RA’ANANA MARKET INTELLIGENCE · Q3 2025
Ra'anana Property Market Q3 2025: Premium City, Correction Phase
December 2025 · Market Analysis
5-10% Below 2024 Peak Prices · NIS 3.85–4.13M for 4-Room Apartments · 8th Highest Socio-Economic Ranking in Israel · 80% Employment Rate · ~75,000 Population
Ra'anana has always played by different rules. Established in 1922 by North American pioneers and built into one of Israel's most coveted addresses, it's the city that families move to when they want the best schools, the greenest streets, and a community that feels genuinely international. The Q3 2025 market correction hasn't changed any of that. What it has done is create the most favourable buying conditions the city has seen in years.
The Data Picture
Ra'anana presents an interesting data challenge: the Central Bureau of Statistics doesn't publish separate figures for the city, folding it instead into Central District aggregates. The most reliable city-level proxy is neighbouring Kfar Saba, which sits adjacent to Ra'anana and shares similar demographics.
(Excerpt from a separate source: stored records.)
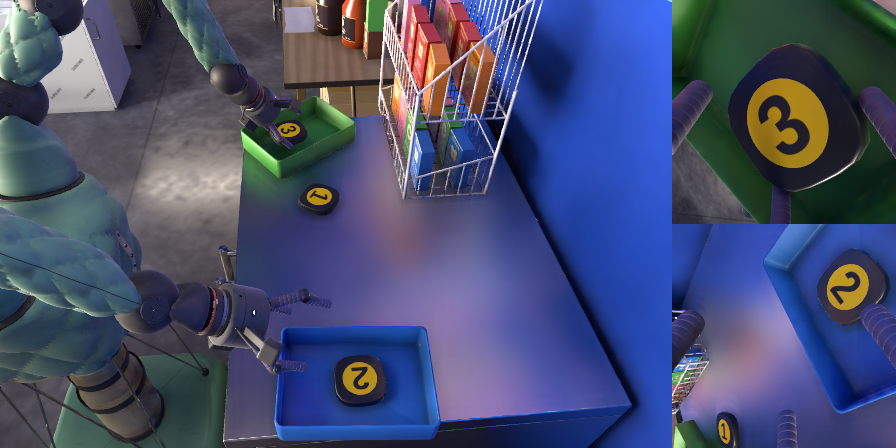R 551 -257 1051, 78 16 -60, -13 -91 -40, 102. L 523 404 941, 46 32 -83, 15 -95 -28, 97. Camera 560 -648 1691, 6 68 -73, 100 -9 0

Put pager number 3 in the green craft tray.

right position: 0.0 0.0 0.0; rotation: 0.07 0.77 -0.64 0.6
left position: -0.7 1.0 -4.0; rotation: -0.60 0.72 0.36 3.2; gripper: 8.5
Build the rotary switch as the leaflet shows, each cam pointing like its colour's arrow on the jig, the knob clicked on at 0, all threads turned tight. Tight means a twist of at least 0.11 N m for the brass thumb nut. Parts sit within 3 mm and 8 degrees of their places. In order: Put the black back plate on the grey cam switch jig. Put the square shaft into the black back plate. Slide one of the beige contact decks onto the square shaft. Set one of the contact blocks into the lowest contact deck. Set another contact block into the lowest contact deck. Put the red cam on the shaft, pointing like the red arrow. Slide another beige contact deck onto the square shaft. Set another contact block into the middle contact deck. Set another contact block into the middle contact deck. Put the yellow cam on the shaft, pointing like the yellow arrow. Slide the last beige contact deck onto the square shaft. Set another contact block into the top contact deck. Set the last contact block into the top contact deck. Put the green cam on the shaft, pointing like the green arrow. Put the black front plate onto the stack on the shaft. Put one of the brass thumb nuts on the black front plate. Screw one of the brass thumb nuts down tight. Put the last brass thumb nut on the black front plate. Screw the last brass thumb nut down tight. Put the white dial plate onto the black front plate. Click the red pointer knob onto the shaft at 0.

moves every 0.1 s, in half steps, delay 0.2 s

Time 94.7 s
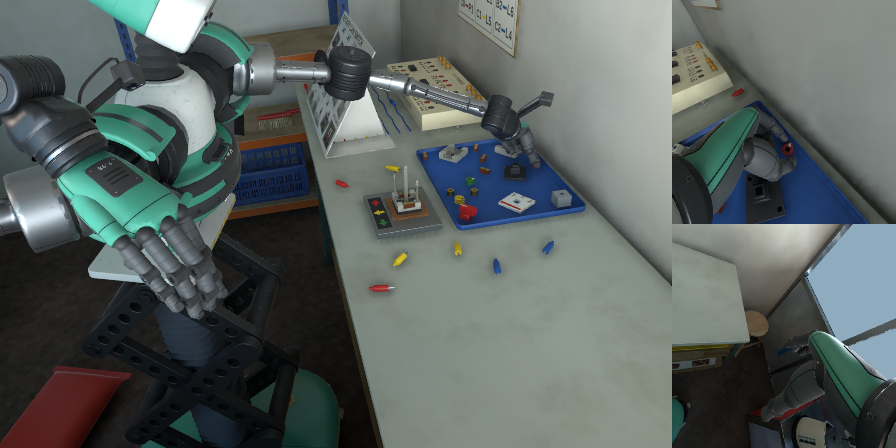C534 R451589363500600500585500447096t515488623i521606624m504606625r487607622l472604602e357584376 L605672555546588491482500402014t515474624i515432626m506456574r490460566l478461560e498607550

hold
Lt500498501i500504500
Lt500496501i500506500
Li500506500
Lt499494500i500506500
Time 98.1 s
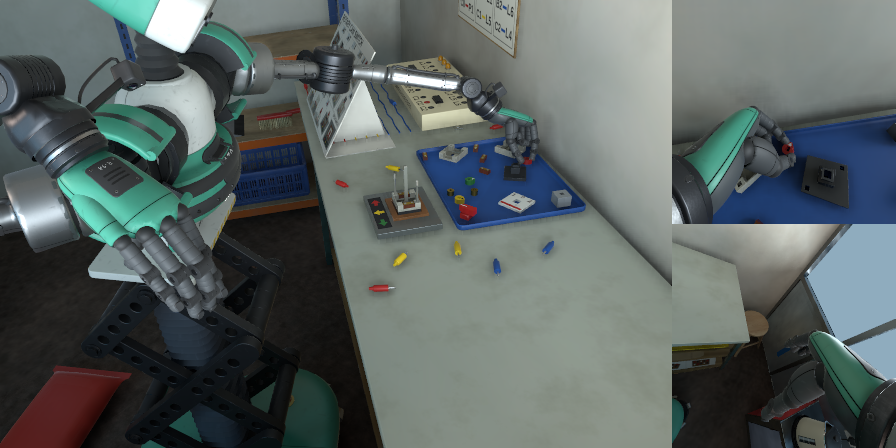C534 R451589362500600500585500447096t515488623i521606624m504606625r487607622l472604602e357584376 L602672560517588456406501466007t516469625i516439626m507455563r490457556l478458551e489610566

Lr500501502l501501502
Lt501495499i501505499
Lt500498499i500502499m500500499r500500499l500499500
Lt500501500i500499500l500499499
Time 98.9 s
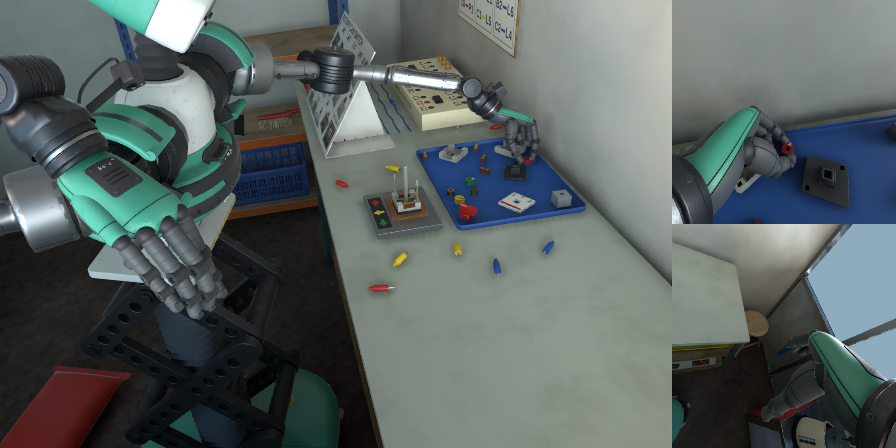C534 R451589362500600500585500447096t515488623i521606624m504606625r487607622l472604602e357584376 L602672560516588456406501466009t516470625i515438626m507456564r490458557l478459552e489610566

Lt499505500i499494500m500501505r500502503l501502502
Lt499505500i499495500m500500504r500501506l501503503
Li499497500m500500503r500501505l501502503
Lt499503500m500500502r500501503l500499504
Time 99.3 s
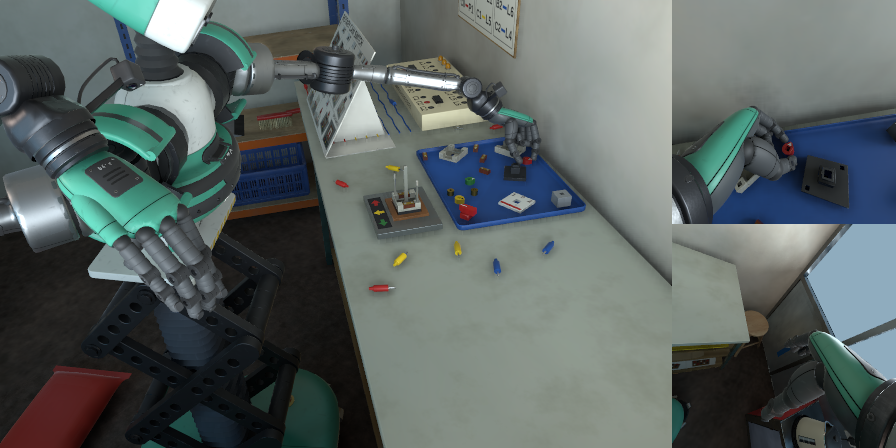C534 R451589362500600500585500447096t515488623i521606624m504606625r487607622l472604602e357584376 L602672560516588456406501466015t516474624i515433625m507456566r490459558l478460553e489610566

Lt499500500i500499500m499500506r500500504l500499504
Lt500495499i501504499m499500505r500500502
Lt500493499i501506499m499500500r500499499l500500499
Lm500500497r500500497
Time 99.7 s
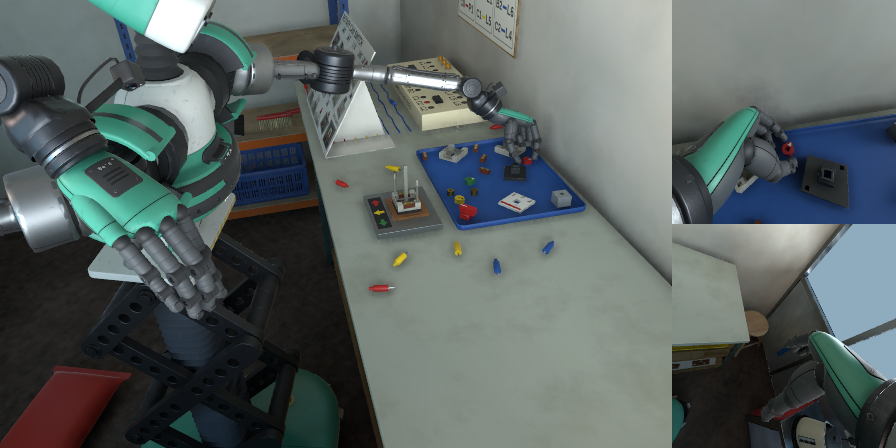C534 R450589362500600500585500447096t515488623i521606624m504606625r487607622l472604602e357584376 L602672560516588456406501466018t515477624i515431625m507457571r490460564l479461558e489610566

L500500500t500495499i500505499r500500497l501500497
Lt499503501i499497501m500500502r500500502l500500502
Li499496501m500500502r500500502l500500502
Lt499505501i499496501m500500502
Here's what the numbers tell us. The Central District average hit NIS 2.61 million in Q3 2025, down 3.8% year-on-year. Kfar Saba specifically saw a steeper drop — NIS 2.77 million, down 9.3% annually. Ra'anana, which historically commands a 15–25% premium over Kfar Saba due to its larger Anglo community and quality-of-life advantages, is currently seeing 4-room apartments listed in the NIS 3.85–4.13 million range, with the correction likely tracking in the 5–10% range from 2024 peaks.
Central District — Overall Performance Q3 2025
MetricQ3 2025YoY ChangeCentral District AverageNIS 2.61 million-3.8%4-Room Apartment (Central)NIS 2.575 million+1.6%Central District Inventory26,740 unitsHighest in Israel
Source: Central Bureau of Statistics Q3 2025
For context on what Ra'anana looked like heading into the correction: Q1 2025 showed Kfar Saba 4-room apartments at NIS 3.0 million (up 8% from Q1 2024), which means Ra'anana equivalents were in the NIS 3.5–3.85 million range at that point. The correction has brought those figures down, but the premium over the broader market remains firmly intact.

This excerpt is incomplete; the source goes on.